SHA in Busia: Promise, Pain, and a System Under Test

Hospital waiting room in Busia

By Philip Barasa, DevReporter, Busia County

Key Highlights

  • Residents report long queues and system downtimes at public hospitals
  • Patients say SHA access often fails despite early arrival and active accounts
  • Civil society questions government commitment to universal health care financing
  • Private hospitals claim SHA claims are delayed or rejected.
  • County officials cite eligibility and incomplete registration as the main challenge.
  • Some facilities report smoother services once registration is complete.

Introduction: A New System, Familiar Struggles

It is a busy morning in Busia. Border riders weave through traffic, traders open their stalls, and health workers prepare for another demanding day. As Kenyans transition from the National Hospital Insurance Fund (NHIF) to the new Social Health Authority (SHA), the promise is clear: better, affordable, and more inclusive health care. But for many residents on the ground, the question remains — is SHA working?

Patients at the Centre of the Crisis

At Busia County Referral Hospital, Margaret Buluma lies in a ward with her arm in a sling after a recent accident. While grateful for her recovery, she says the SHA system has tested both her patience and finances.

“I come here from 6 a.m. so that I can be first in line. You queue the whole day, and when it reaches 5 p.m., they tell you the system is not working and ask you to come back tomorrow,” she says.

For patients in pain, going home often means buying medicine out of pocket to cope, undermining the promise of affordable care.

Frustration Beyond the Ward

Outside the wards, Mary Wanjala, a mother of two, stands in the payment queue, visibly frustrated. She says she has attempted to use her SHA account for weeks with little success, adding that the system seems responsive only when payments are required.

Civil Society Raises the Alarm

Civic groups in Busia are questioning whether SHA represents genuine reform or a rebranding of longstanding systemic challenges.
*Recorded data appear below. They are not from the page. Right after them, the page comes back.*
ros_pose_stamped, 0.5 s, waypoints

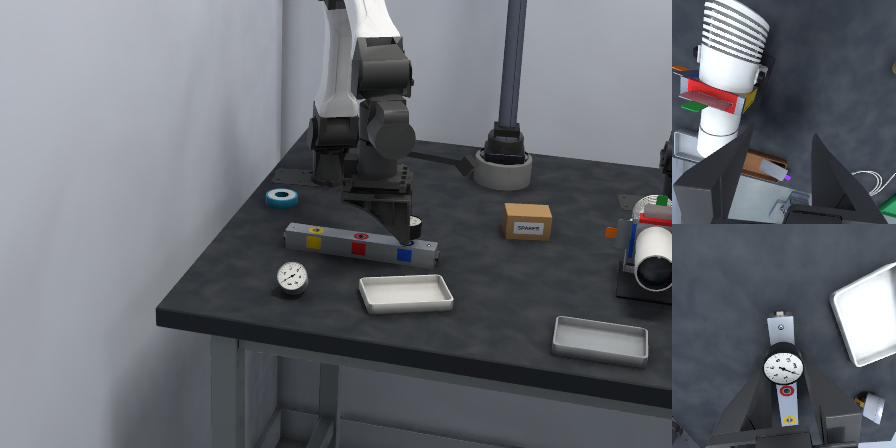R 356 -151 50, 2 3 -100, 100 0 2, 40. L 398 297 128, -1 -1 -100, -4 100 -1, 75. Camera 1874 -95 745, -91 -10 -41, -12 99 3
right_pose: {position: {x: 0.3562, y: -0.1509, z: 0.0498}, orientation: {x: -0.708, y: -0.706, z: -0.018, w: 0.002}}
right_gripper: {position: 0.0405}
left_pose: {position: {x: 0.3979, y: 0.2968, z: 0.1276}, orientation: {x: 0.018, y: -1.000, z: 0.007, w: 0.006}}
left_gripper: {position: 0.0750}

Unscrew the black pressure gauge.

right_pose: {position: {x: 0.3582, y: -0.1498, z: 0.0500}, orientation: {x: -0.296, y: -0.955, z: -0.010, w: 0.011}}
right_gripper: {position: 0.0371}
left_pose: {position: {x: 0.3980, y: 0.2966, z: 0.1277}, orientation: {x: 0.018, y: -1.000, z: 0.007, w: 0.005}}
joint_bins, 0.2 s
Activists Moses Okumu and Stephanie Njeri, argue that universal health care cannot be achieved without sufficient and sustained public financing.

“We cannot achieve universal health care if the state is not committed to funding it. Efficiency should not focus only on revenue collection but on how that money delivers care to citizens who seek treatment as a right,” Okumu says.
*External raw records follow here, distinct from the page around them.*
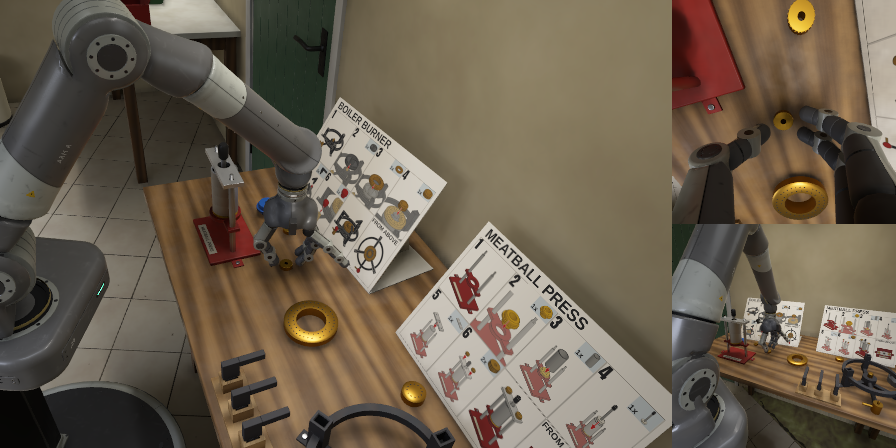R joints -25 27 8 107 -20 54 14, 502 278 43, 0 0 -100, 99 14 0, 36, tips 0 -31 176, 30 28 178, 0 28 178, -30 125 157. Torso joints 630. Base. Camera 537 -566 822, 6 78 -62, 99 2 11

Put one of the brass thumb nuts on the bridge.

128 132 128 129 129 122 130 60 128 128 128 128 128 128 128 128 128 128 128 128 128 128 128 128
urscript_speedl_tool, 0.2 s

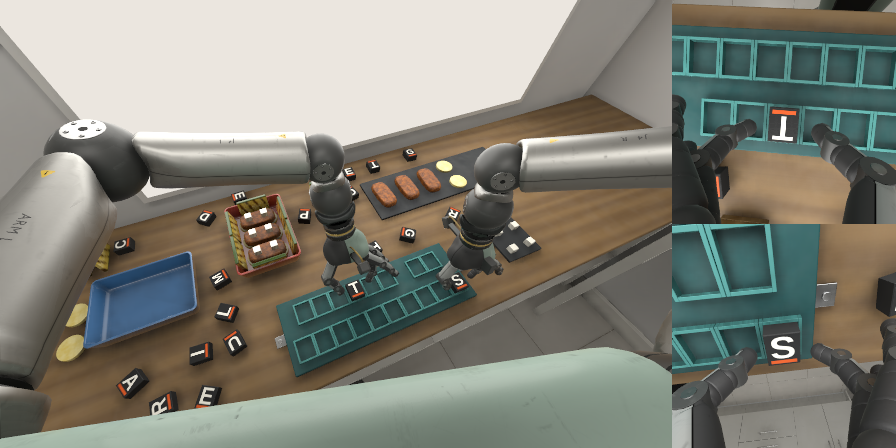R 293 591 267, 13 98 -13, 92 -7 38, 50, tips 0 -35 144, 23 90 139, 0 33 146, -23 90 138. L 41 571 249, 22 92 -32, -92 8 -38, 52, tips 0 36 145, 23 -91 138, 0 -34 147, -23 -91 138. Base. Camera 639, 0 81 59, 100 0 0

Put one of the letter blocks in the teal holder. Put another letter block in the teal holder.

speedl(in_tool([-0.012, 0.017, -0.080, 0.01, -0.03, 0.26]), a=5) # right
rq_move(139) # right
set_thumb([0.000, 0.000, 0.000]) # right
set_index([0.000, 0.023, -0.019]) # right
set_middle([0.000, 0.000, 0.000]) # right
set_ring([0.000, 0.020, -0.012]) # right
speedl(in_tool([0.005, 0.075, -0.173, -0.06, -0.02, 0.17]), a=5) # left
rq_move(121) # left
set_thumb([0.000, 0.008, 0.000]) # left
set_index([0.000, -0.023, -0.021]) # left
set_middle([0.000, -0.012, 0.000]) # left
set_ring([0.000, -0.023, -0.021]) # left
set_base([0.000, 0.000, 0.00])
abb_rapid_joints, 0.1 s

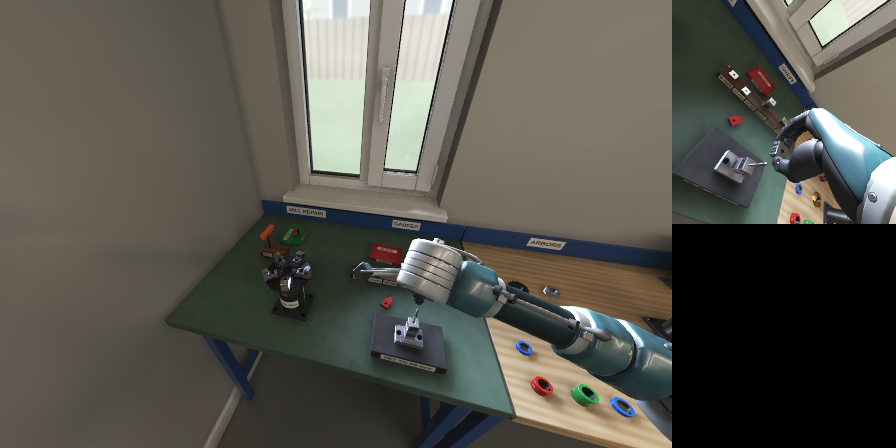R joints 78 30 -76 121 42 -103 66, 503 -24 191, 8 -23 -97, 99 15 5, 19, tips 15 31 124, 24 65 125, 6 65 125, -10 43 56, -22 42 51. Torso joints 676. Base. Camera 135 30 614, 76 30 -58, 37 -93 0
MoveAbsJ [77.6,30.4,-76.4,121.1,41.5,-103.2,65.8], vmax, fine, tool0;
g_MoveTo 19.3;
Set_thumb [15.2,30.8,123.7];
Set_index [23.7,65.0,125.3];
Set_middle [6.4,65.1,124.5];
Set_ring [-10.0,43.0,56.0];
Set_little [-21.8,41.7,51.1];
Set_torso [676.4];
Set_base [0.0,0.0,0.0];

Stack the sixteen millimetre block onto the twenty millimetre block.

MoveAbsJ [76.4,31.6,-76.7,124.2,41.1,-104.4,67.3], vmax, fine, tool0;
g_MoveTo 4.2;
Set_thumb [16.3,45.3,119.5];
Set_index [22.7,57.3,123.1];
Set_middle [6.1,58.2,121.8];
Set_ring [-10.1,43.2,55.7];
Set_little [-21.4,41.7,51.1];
Private Facilities Feel Side lined

Private health care providers are also raising concerns. Dr Kingsly Otieno, who runs a private facility in Busia County, claims that private and faith-based hospitals are being deliberately side-lined.

“If a private facility records many patient visits, instructions are issued to hold or reject its claims,” he says. 

County Explains the Eligibility Gap

County health officials, however, attribute many of the challenges to eligibility issues. Dr Samuel Oduor, the Deputy Director of Medical Services in Busia, says that patients are sometimes turned away because contributions have not been remitted.

“If employers fail to submit employee details or remit deductions, the system automatically rejects the patient,” he explains.

When SHA Works

At St. Paul’s Community Health Centre in Marachi South, experiences are more positive. Patient Joanne Wamalwa says she received treatment smoothly after completing registration.

“I was worried it would not work, but once I registered, it worked,” she says.

Facility management confirms that SHA has improved payment consistency over the past year, helping sustain service delivery.

Conclusion: A System Still on Trial

County officials insist SHA is still stabilising, but residents say success will be measured by what happens inside hospital gates, not policy statements. Whether positive experiences become the norm across Busia remains a question only time will answer.